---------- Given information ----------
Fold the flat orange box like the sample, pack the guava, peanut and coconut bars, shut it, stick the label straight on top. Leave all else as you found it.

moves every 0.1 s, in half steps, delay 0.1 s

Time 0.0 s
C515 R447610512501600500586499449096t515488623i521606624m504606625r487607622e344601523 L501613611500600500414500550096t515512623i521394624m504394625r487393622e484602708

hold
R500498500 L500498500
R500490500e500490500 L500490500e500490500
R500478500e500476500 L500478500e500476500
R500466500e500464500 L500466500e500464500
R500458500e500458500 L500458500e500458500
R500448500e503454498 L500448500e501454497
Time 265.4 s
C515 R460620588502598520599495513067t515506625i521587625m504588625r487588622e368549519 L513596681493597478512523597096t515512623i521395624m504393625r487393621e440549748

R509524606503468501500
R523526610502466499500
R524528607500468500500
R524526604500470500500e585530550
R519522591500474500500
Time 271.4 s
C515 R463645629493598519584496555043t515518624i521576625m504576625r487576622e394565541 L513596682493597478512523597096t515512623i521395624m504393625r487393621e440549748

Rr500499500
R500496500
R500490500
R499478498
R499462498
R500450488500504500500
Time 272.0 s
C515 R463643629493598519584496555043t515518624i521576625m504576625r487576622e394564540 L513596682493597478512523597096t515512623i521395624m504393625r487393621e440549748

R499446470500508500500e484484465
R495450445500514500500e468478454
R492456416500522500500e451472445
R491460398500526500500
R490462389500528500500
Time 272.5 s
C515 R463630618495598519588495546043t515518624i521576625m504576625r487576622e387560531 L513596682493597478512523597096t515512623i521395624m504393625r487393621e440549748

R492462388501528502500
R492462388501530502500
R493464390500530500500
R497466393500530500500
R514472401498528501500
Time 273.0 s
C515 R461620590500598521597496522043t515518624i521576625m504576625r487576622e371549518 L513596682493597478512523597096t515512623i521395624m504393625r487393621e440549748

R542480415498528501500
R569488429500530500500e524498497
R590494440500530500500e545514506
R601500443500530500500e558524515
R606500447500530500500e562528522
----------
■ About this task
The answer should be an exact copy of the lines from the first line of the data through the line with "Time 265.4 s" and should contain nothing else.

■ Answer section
Fold the flat orange box like the sample, pack the guava, peanut and coconut bars, shut it, stick the label straight on top. Leave all else as you found it.

moves every 0.1 s, in half steps, delay 0.1 s

Time 0.0 s
C515 R447610512501600500586499449096t515488623i521606624m504606625r487607622e344601523 L501613611500600500414500550096t515512623i521394624m504394625r487393622e484602708

hold
R500498500 L500498500
R500490500e500490500 L500490500e500490500
R500478500e500476500 L500478500e500476500
R500466500e500464500 L500466500e500464500
R500458500e500458500 L500458500e500458500
R500448500e503454498 L500448500e501454497
Time 265.4 s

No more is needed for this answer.